5. Priority of Alert
a. P1 – Impact of alert is 100% to the availability of application. Everything is down
and customer is unable to use application, data is also not available at customer
end, network is down. Business of customer is hampering so there may be
financial loss to customer.
b. P2 – Impact of alert is less, i.e. 50%. Some functions of application are working and
some are unavailable. Business of customer is hampering so there may be financial
loss to customer.
c. P3 – Impact of alert is very less, i.e. 25%. Optional components of application are
not working and not hampering business of customer.
d. Normal – These alerts are some informative alerts, do not hamper on any
component of application, no financial loss.
6. Reporting Alert
a. Ticketing Tool – This tracking of alerts when they have reported, when was replied
first, when get resolved. This is helpful for SLA.
b. Email – Follow up or escalation can be done by emails.
c. Phone/Bridge/Meeting – This must be used to take care of P1 & P2 alerts/issues.
Applications need to up & running in good condition as soon as possible.

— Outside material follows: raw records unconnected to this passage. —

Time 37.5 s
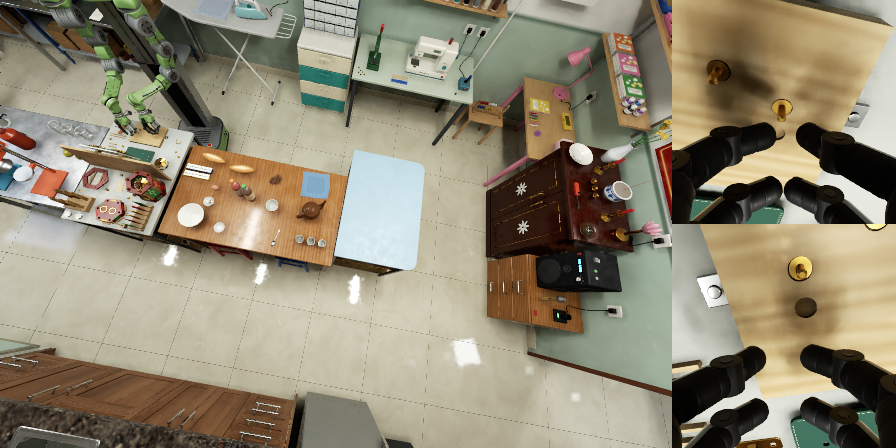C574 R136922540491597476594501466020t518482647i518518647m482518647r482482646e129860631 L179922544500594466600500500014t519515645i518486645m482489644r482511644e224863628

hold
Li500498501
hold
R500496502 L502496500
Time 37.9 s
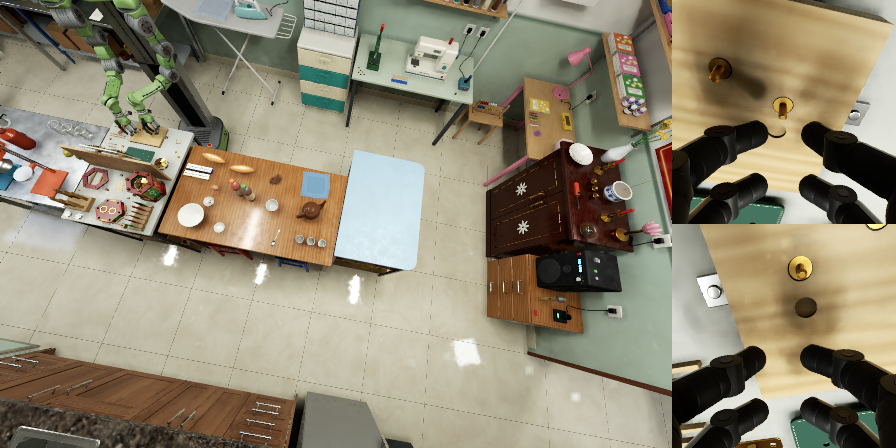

7. Escalation Matrix Timeline
a. Reporting issue (Minutes)
i. P1/P2 – 1 to 9
ii. P3/Normal – 1 to 30
b. Follow-up with engineer till 2 follow-up
i. P1/P2 – after reporting issue, interval of half an hour
ii. P3/Normal – after reporting issue, interval of 2 hours
c. Follow-up with Team Lead till 2 follow-up
i. P1/P2 – 1 hour completion after reporting issue, interval of half an hour
ii. P3/Normal – 4 hours completion after reporting issue, interval of 2 hours
d. Follow-up with Manager till 2 follow-up
i. P1/P2 – 2 hours completion after reporting issue, interval of half an hour
ii. P3/Normal – 8 hours completion after reporting issue, interval of 2 hours
e. Follow-up with Director or Bridge
f. Follow-up with Vice Present or Bridge
8. Closing Alert
a. Close the resolved ticket from ticketing tool. If you have opened bridge, then
announce the issue has resolved and ticket has been closed.